= Earl of Darlington =

Title in British Peerage (created 1722, 1754)

Earl of Darlington is a title that has been created twice, each time in the Peerage of Great Britain. Baroness von Kielmansegg, half-sister of King George I, was made countess of Darlington in 1722. This creation was for life only, and so the title expired on her death in 1725.

The second creation came in 1754 in favour of Henry Vane, 3rd Baron Barnard, who became the first Earl of Darlington.
- Henry Vane, 1st Earl of Darlington (c. 1705–1758)
- Henry Vane, 2nd Earl of Darlington (1726–1792)
- William Harry Vane, 3rd Earl of Darlington (1766–1842)
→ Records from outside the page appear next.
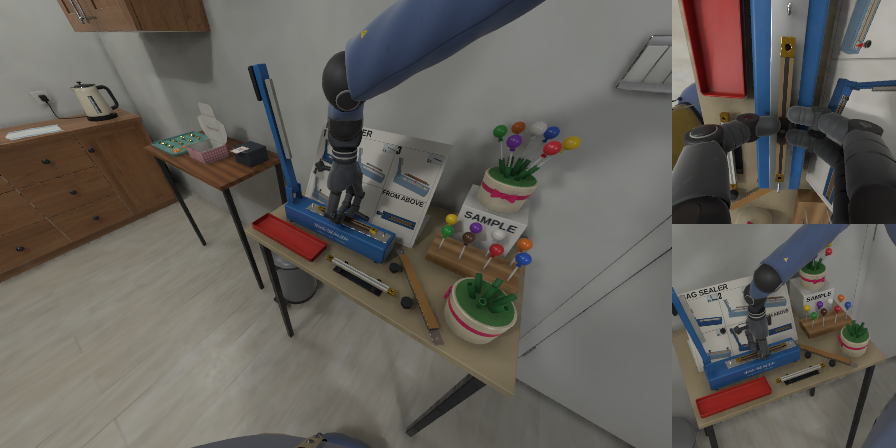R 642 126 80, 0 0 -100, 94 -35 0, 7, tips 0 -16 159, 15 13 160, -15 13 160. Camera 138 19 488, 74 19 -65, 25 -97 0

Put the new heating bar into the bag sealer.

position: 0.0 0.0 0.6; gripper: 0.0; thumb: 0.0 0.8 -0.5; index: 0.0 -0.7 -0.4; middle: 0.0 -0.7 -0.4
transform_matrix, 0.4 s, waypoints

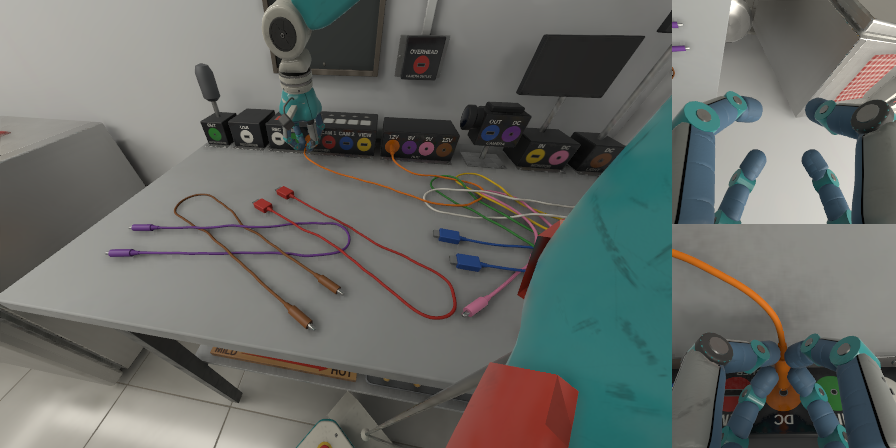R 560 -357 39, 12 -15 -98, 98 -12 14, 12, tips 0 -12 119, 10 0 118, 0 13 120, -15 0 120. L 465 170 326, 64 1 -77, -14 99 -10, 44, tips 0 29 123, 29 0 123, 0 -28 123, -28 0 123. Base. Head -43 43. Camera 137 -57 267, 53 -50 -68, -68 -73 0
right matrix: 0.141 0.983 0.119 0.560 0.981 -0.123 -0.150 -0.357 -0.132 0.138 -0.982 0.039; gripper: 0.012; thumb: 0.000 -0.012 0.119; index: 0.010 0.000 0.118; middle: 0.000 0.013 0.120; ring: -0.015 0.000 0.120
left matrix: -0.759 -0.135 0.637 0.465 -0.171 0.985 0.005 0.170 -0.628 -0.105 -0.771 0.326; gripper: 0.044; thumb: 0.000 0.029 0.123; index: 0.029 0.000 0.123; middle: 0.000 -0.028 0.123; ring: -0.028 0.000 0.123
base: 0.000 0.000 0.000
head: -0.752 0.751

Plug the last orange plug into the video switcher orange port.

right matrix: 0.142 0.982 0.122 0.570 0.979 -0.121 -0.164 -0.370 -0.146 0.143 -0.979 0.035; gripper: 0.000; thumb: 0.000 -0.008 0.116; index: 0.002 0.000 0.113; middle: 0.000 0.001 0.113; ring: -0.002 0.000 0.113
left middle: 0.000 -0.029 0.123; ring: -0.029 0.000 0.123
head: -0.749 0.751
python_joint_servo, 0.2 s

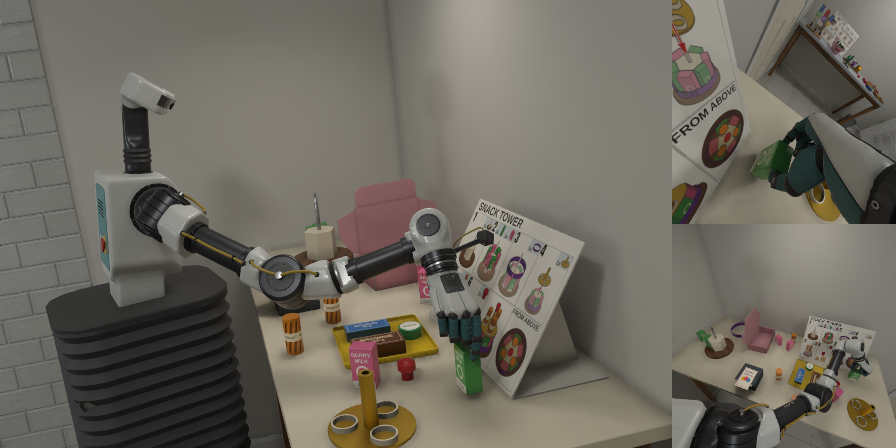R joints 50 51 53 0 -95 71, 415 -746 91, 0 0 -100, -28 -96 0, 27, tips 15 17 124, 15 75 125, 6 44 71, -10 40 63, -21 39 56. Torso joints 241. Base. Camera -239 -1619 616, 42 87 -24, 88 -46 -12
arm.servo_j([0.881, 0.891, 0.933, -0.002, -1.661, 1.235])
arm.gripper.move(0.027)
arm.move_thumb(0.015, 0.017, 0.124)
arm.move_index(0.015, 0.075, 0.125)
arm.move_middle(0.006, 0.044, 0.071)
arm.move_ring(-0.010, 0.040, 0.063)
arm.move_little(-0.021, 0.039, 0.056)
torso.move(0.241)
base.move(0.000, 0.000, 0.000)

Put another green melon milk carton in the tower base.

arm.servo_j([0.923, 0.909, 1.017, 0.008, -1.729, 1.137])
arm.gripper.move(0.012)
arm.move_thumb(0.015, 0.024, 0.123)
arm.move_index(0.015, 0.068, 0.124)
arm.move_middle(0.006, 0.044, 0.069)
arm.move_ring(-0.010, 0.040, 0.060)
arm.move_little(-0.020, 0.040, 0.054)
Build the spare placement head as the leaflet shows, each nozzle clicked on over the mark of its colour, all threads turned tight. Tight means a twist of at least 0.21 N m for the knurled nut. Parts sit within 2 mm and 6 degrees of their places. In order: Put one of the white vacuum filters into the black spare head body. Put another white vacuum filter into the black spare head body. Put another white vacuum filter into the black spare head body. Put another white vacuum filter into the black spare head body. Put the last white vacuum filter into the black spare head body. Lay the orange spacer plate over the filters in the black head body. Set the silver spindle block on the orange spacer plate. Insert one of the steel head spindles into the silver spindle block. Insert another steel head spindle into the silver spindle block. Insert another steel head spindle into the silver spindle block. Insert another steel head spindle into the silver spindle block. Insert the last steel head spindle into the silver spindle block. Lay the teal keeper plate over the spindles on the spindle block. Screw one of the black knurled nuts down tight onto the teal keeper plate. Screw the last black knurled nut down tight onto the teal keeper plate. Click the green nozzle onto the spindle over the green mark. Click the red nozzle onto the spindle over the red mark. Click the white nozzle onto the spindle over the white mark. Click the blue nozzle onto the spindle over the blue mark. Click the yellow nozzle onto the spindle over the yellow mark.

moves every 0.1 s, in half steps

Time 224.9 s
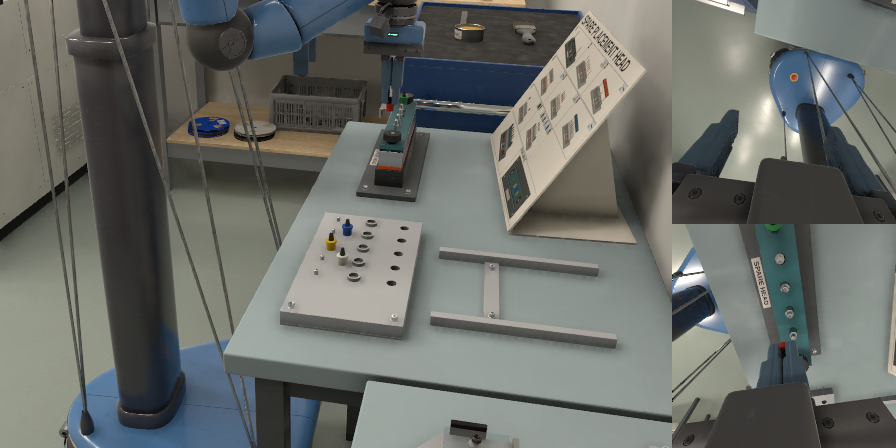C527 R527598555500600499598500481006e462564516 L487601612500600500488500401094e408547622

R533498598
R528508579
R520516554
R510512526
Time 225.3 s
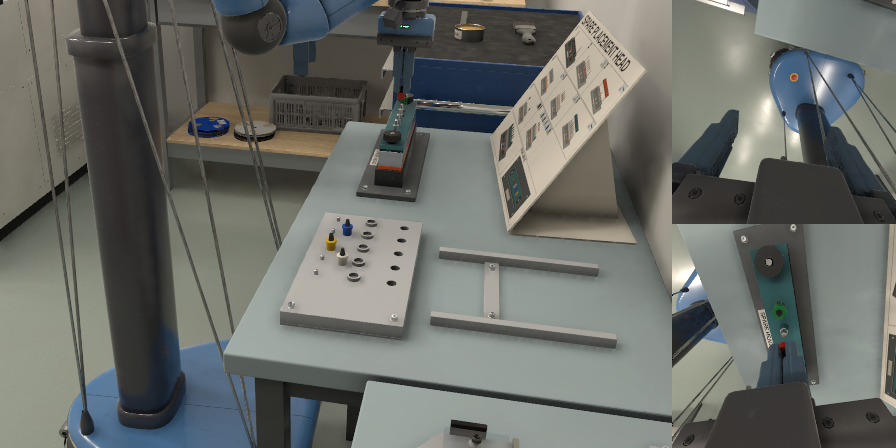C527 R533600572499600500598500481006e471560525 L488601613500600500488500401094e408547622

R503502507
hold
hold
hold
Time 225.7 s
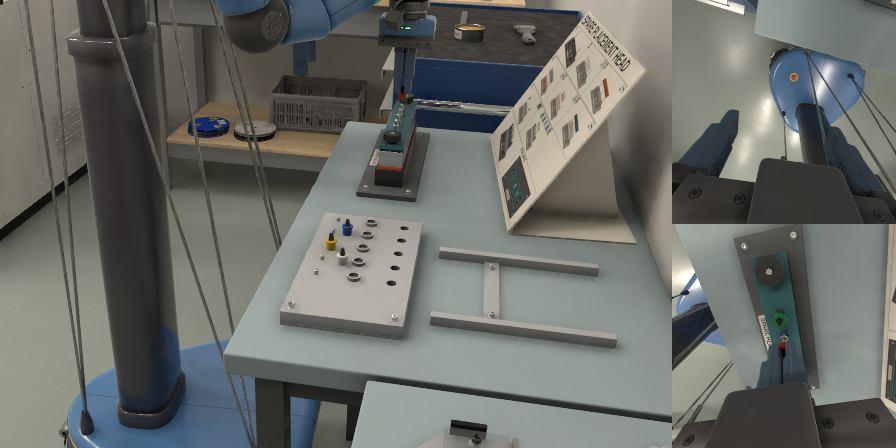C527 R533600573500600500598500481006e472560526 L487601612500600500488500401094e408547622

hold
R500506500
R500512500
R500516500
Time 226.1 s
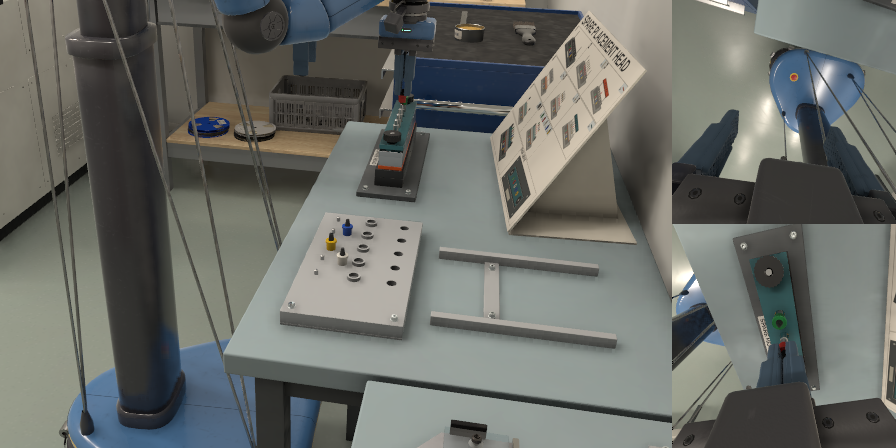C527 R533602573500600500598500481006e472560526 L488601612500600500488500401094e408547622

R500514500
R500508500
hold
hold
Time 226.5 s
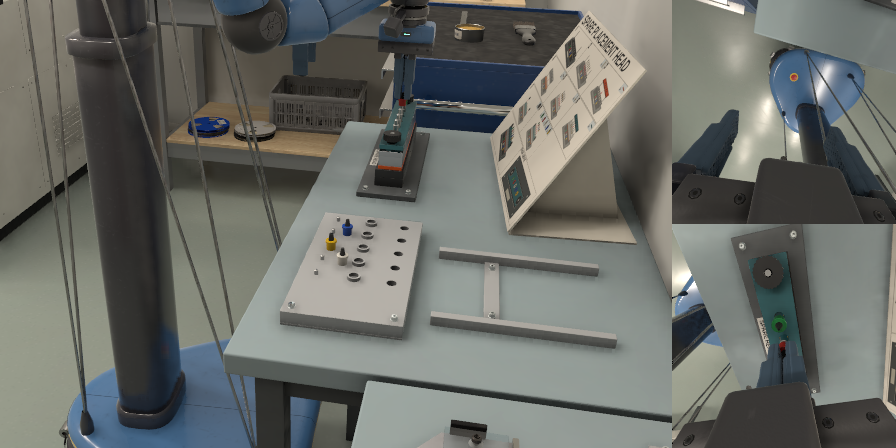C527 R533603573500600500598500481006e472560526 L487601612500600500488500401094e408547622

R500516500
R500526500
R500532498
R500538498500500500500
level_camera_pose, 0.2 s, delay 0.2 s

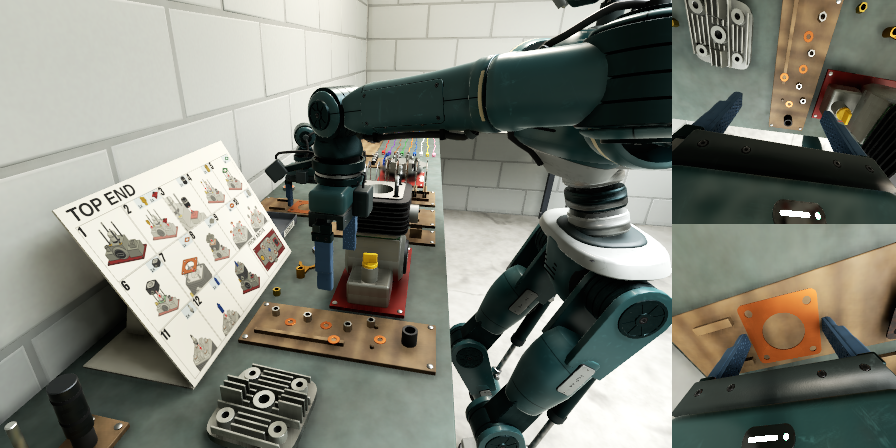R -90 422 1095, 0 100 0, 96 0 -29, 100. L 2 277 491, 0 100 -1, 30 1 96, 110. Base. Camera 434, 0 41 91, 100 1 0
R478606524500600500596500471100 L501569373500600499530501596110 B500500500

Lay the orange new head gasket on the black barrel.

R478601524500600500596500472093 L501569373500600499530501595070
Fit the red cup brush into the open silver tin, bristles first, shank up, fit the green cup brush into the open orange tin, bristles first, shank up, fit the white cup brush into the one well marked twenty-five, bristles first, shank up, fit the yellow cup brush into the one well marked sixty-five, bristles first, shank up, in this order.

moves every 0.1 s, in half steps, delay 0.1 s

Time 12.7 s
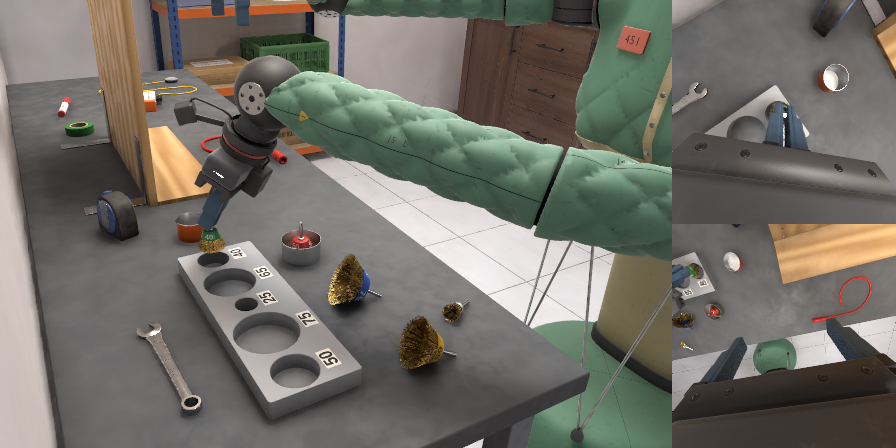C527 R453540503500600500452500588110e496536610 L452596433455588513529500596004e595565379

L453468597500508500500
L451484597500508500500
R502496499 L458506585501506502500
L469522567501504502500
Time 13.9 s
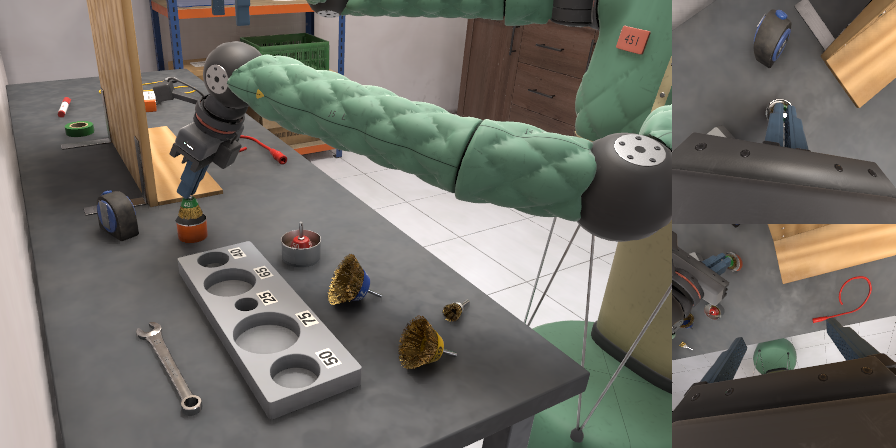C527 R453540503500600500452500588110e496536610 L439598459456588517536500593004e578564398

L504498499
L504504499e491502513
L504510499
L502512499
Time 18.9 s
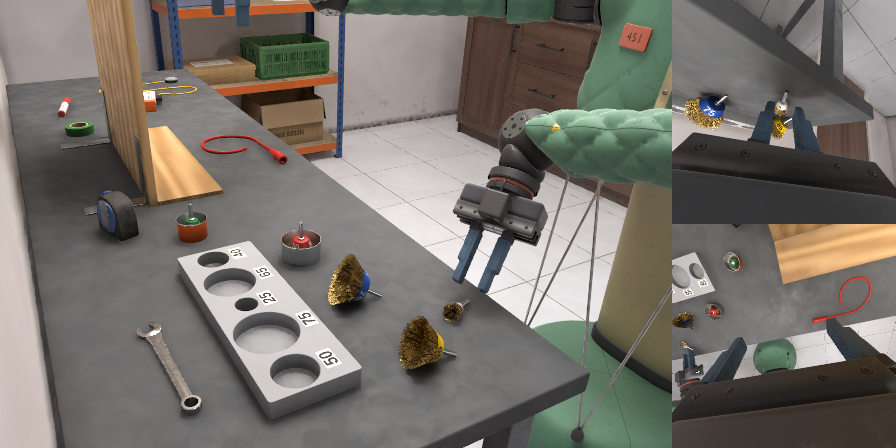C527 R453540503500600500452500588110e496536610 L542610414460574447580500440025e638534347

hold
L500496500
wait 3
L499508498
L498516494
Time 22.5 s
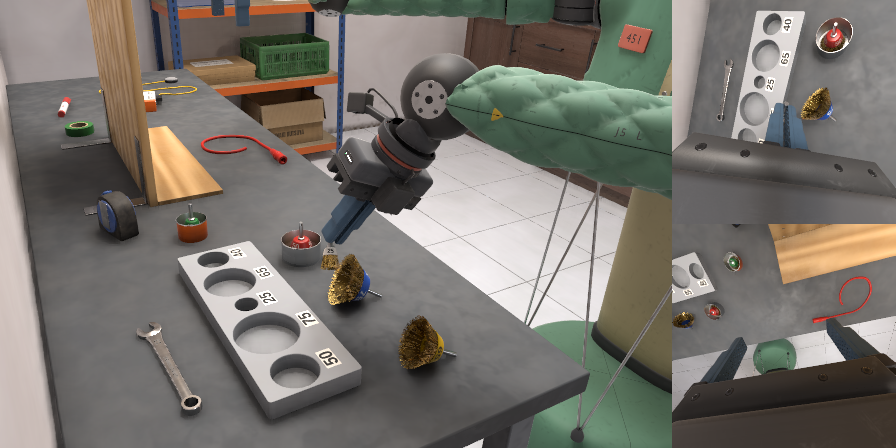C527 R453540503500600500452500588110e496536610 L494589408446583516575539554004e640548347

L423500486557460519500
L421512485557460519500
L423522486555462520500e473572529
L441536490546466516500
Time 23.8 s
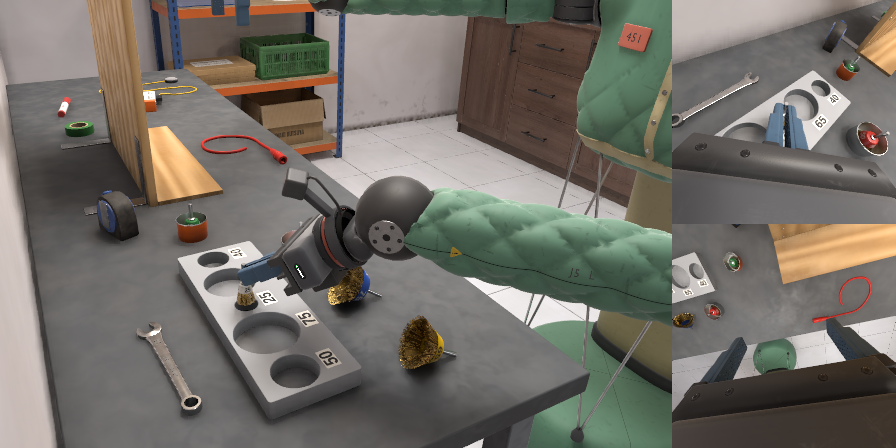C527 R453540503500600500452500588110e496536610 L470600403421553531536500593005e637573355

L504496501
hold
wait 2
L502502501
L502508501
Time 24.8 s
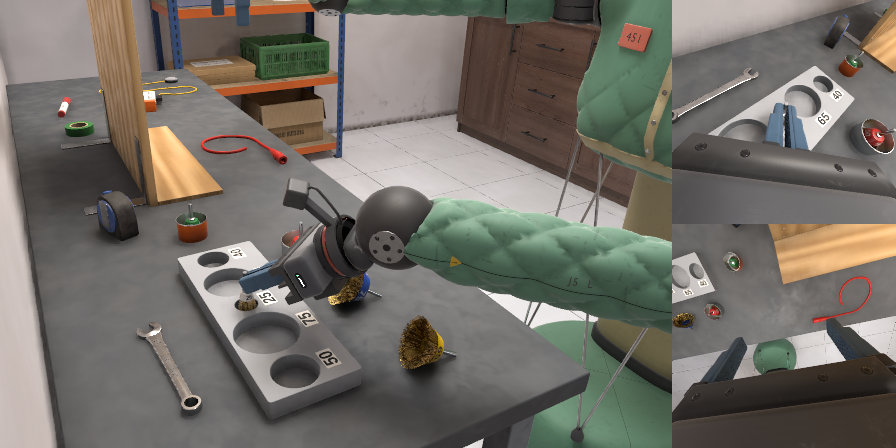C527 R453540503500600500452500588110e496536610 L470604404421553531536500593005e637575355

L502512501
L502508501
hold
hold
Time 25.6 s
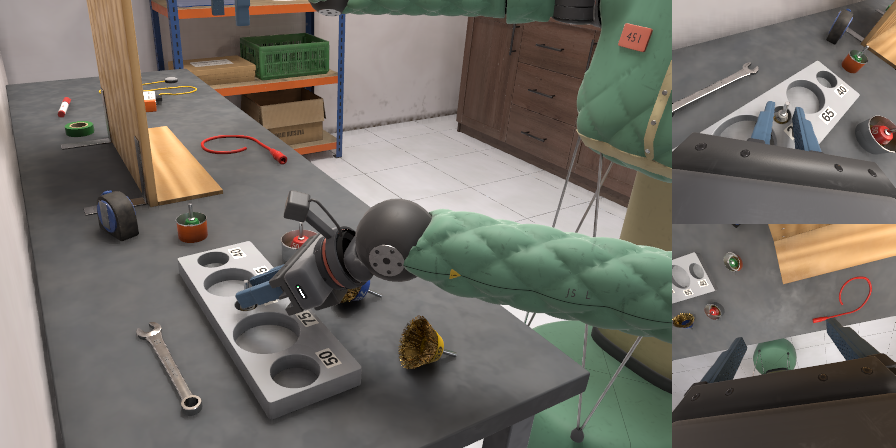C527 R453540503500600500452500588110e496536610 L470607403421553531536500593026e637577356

In 1827 Lord Darlington was created Marquess of Cleveland and in 1833 Duke of Cleveland.
- William Harry Vane, 1st Duke of Cleveland (1766–1842)
- Henry Vane, 2nd Duke of Cleveland (1788–1864)
- William John Frederick Vane, 3rd Duke of Cleveland (1792–1864)
- Harry George Powlett, 4th Duke of Cleveland (1803–1891)

==In fiction==
The Earl of Darlington was a character in Kazuo Ishiguro's novel The Remains of the Day. The novel was adapted into a 1993 film by Merchant Ivory Productions starring Anthony Hopkins as Stevens and Emma Thompson as Miss Kenton. Lord Darlington was played by James Fox.